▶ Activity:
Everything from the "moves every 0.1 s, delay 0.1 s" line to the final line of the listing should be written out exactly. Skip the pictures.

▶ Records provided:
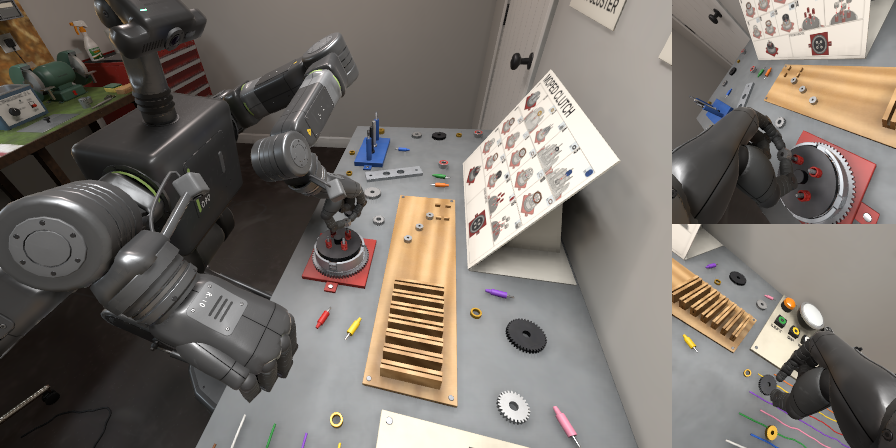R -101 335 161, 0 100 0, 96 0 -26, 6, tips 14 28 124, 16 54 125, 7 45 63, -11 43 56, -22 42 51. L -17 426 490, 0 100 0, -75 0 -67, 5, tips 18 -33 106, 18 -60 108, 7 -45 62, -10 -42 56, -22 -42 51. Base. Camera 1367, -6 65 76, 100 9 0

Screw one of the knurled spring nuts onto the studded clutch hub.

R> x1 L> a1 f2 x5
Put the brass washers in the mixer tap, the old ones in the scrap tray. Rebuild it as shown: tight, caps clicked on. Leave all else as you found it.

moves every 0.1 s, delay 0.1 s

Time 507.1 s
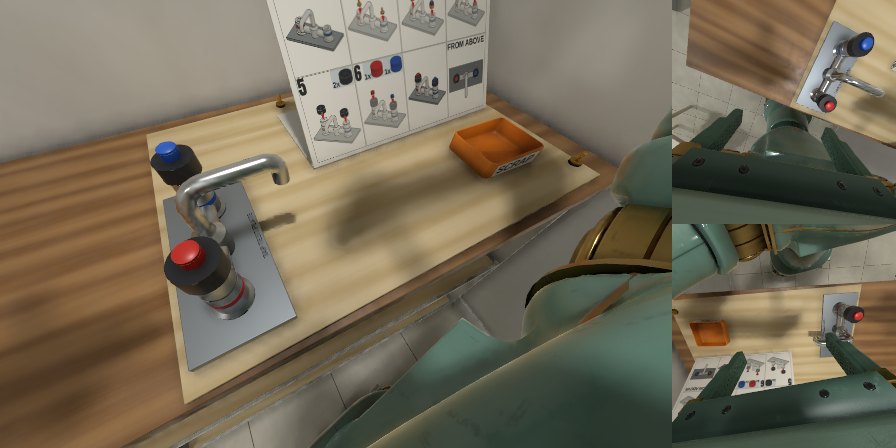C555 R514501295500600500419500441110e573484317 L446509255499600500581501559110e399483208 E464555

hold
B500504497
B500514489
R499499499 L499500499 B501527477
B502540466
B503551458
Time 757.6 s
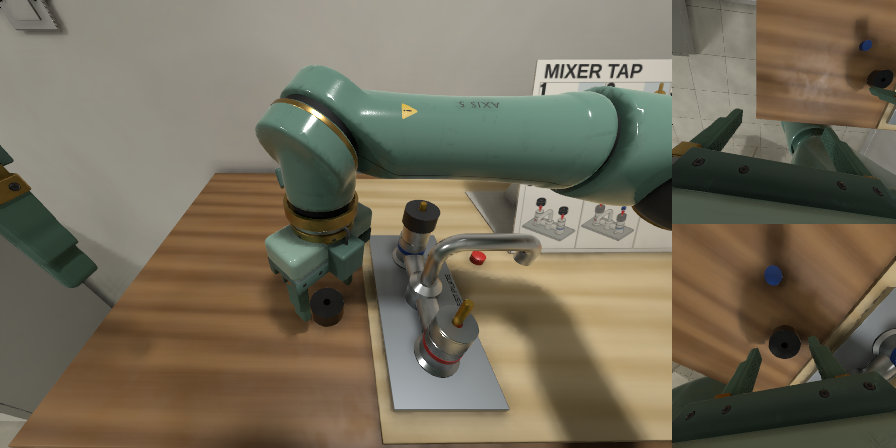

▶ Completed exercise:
moves every 0.1 s, delay 0.1 s

Time 507.1 s
C555 R514501295500600500419500441110e573484317 L446509255499600500581501559110e399483208 E464555

hold
B500504497
B500514489
R499499499 L499500499 B501527477
B502540466
B503551458
Time 757.6 s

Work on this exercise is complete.